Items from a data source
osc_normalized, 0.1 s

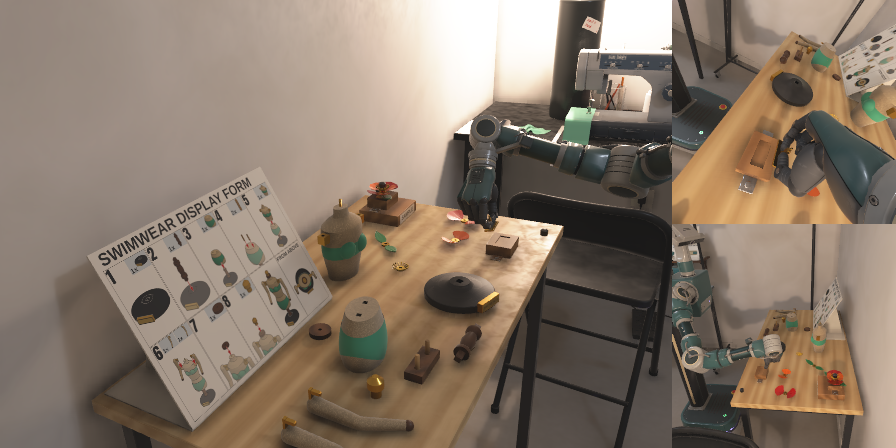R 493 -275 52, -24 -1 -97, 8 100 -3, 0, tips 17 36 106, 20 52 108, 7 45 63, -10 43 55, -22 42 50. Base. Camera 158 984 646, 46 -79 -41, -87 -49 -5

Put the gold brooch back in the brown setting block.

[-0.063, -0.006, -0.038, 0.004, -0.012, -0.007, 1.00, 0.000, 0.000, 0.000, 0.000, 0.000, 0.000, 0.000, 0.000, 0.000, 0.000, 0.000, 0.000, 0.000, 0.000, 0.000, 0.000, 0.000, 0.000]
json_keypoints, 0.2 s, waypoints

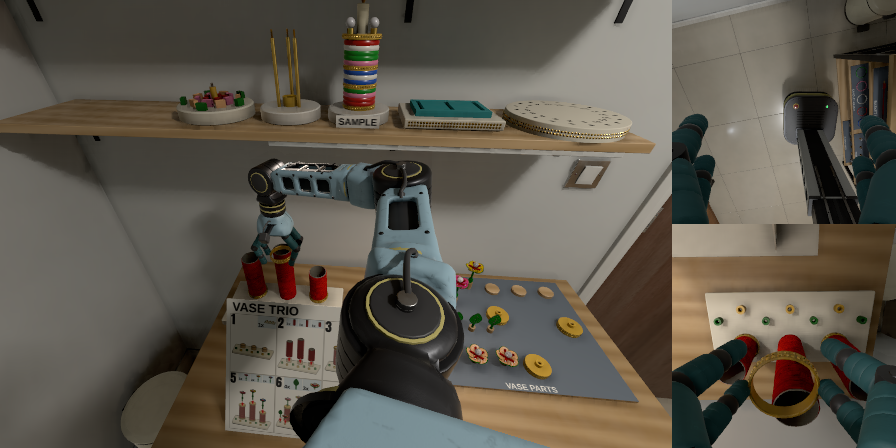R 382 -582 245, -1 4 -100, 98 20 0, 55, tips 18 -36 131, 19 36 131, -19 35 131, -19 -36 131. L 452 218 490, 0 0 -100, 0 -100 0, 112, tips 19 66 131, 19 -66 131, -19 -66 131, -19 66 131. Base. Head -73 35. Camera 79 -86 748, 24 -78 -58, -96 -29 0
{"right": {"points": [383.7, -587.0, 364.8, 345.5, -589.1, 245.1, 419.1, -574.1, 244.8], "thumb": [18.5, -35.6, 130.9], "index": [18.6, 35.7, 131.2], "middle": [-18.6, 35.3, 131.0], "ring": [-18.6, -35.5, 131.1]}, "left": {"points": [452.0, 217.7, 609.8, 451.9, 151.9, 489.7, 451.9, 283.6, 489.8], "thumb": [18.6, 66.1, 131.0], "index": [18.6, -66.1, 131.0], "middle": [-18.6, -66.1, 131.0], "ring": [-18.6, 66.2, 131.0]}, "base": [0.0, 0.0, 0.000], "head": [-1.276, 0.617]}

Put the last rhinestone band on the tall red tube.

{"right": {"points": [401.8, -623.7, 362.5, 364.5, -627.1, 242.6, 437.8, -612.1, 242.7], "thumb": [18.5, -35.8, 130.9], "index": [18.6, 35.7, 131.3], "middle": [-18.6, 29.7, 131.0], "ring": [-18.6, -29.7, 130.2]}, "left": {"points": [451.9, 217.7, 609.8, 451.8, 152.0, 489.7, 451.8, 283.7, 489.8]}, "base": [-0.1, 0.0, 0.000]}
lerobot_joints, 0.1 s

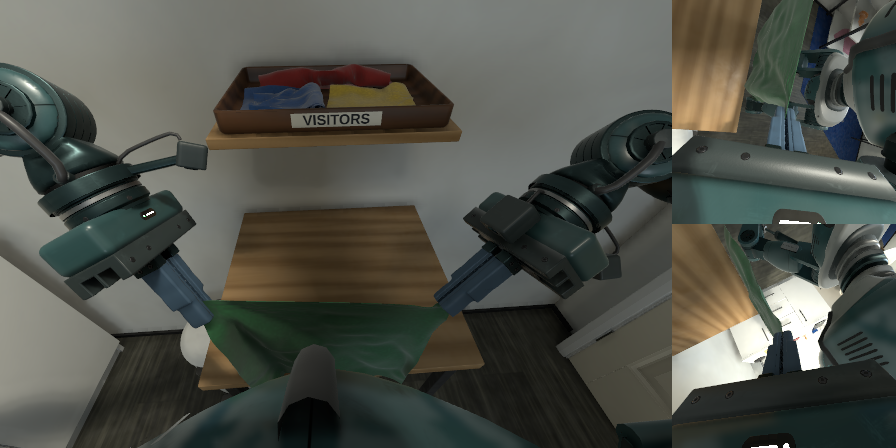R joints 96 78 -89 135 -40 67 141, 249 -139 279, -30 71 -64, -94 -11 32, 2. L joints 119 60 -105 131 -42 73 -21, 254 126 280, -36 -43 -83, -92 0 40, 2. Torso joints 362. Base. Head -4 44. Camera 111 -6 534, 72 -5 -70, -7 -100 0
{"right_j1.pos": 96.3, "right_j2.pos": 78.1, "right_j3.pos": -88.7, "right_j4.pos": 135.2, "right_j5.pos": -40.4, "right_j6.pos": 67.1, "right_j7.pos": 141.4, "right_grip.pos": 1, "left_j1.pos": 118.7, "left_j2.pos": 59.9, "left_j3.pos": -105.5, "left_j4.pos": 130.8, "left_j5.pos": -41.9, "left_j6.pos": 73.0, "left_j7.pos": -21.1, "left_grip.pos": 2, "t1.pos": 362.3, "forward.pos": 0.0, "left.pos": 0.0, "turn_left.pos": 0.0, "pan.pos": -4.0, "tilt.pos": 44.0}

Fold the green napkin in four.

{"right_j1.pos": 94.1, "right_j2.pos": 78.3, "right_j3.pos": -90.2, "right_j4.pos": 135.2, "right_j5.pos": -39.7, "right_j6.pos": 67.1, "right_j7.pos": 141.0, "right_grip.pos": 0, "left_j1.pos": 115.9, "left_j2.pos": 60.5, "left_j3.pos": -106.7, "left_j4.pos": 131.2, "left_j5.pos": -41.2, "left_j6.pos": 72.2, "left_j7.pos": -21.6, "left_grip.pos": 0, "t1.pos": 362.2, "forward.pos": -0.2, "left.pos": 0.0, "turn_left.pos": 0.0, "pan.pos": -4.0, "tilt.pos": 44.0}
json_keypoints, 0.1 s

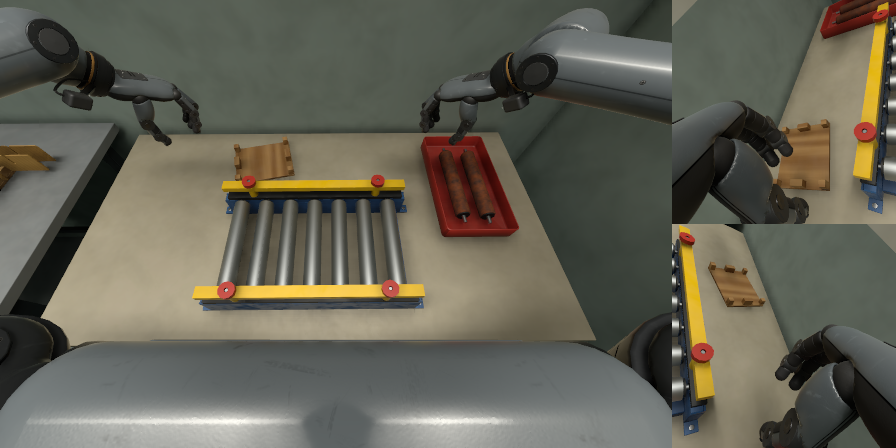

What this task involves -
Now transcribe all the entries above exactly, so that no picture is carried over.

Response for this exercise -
osc_normalized, 0.1 s

R 493 -275 52, -24 -1 -97, 8 100 -3, 0, tips 17 36 106, 20 52 108, 7 45 63, -10 43 55, -22 42 50. Base. Camera 158 984 646, 46 -79 -41, -87 -49 -5

Put the gold brooch back in the brown setting block.

[-0.063, -0.006, -0.038, 0.004, -0.012, -0.007, 1.00, 0.000, 0.000, 0.000, 0.000, 0.000, 0.000, 0.000, 0.000, 0.000, 0.000, 0.000, 0.000, 0.000, 0.000, 0.000, 0.000, 0.000, 0.000]
json_keypoints, 0.2 s, waypoints

R 382 -582 245, -1 4 -100, 98 20 0, 55, tips 18 -36 131, 19 36 131, -19 35 131, -19 -36 131. L 452 218 490, 0 0 -100, 0 -100 0, 112, tips 19 66 131, 19 -66 131, -19 -66 131, -19 66 131. Base. Head -73 35. Camera 79 -86 748, 24 -78 -58, -96 -29 0
{"right": {"points": [383.7, -587.0, 364.8, 345.5, -589.1, 245.1, 419.1, -574.1, 244.8], "thumb": [18.5, -35.6, 130.9], "index": [18.6, 35.7, 131.2], "middle": [-18.6, 35.3, 131.0], "ring": [-18.6, -35.5, 131.1]}, "left": {"points": [452.0, 217.7, 609.8, 451.9, 151.9, 489.7, 451.9, 283.6, 489.8], "thumb": [18.6, 66.1, 131.0], "index": [18.6, -66.1, 131.0], "middle": [-18.6, -66.1, 131.0], "ring": [-18.6, 66.2, 131.0]}, "base": [0.0, 0.0, 0.000], "head": [-1.276, 0.617]}

Put the last rhinestone band on the tall red tube.

{"right": {"points": [401.8, -623.7, 362.5, 364.5, -627.1, 242.6, 437.8, -612.1, 242.7], "thumb": [18.5, -35.8, 130.9], "index": [18.6, 35.7, 131.3], "middle": [-18.6, 29.7, 131.0], "ring": [-18.6, -29.7, 130.2]}, "left": {"points": [451.9, 217.7, 609.8, 451.8, 152.0, 489.7, 451.8, 283.7, 489.8]}, "base": [-0.1, 0.0, 0.000]}
lerobot_joints, 0.1 s

R joints 96 78 -89 135 -40 67 141, 249 -139 279, -30 71 -64, -94 -11 32, 2. L joints 119 60 -105 131 -42 73 -21, 254 126 280, -36 -43 -83, -92 0 40, 2. Torso joints 362. Base. Head -4 44. Camera 111 -6 534, 72 -5 -70, -7 -100 0
{"right_j1.pos": 96.3, "right_j2.pos": 78.1, "right_j3.pos": -88.7, "right_j4.pos": 135.2, "right_j5.pos": -40.4, "right_j6.pos": 67.1, "right_j7.pos": 141.4, "right_grip.pos": 1, "left_j1.pos": 118.7, "left_j2.pos": 59.9, "left_j3.pos": -105.5, "left_j4.pos": 130.8, "left_j5.pos": -41.9, "left_j6.pos": 73.0, "left_j7.pos": -21.1, "left_grip.pos": 2, "t1.pos": 362.3, "forward.pos": 0.0, "left.pos": 0.0, "turn_left.pos": 0.0, "pan.pos": -4.0, "tilt.pos": 44.0}

Fold the green napkin in four.

{"right_j1.pos": 94.1, "right_j2.pos": 78.3, "right_j3.pos": -90.2, "right_j4.pos": 135.2, "right_j5.pos": -39.7, "right_j6.pos": 67.1, "right_j7.pos": 141.0, "right_grip.pos": 0, "left_j1.pos": 115.9, "left_j2.pos": 60.5, "left_j3.pos": -106.7, "left_j4.pos": 131.2, "left_j5.pos": -41.2, "left_j6.pos": 72.2, "left_j7.pos": -21.6, "left_grip.pos": 0, "t1.pos": 362.2, "forward.pos": -0.2, "left.pos": 0.0, "turn_left.pos": 0.0, "pan.pos": -4.0, "tilt.pos": 44.0}
json_keypoints, 0.1 s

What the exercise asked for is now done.